Deborah James Horan Ritchie (born December 10, 1962) is an American politician in the state of Florida. A Democrat, she served in the Florida House of Representatives for the 120th district between 1994 and 1998.

== Early life ==
Horan was born on December 10, 1962, in Quincy, Florida, and grew up in Chattahoochee. She received an associate degree from Chipola College in 1982 and her bachelors of science degree in business from the Florida State University (FSU) in 1984. While at FSU, she was a member of the Kappa Delta sorority, where she was treasurer of her pledge class and a chaplain, and participated in the governor's internship program under Governor Bob Graham.
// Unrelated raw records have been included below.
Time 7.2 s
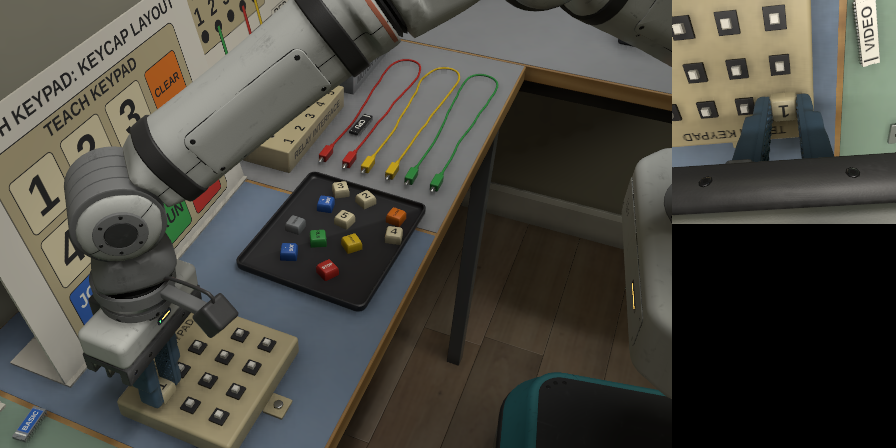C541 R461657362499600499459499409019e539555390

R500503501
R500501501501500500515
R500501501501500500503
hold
She worked as a legislative aide.

== Political career ==
Horan was a member of the Florida House of Representatives for the 120th district between 1994 and 1998, representing the Democratic Party. She won her first election on November 8, 1994, against Republican Bill Dalton with 54.3% of the vote. In 1996, she sponsored a bill to allow parents to decide which school in a district their children would attend. She retired in 1998 to spend more time with her family.

== Later career ==
Horan founded Impact 100 Pensacola Bay Area, an organization providing grants to nonprofits, in 2004. She chaired the board of directors for Gulf Coast Kid's House and worked for Studer Group, starting as chief operations officer in 2006 and becoming the president in 2016.

== Personal life ==
Horan has two children: Lindsey Nicole and Kelsey Virginia. She married Buzz Ritchie, a former legislator, and moved from Key West to Pensacola in the late 1990s.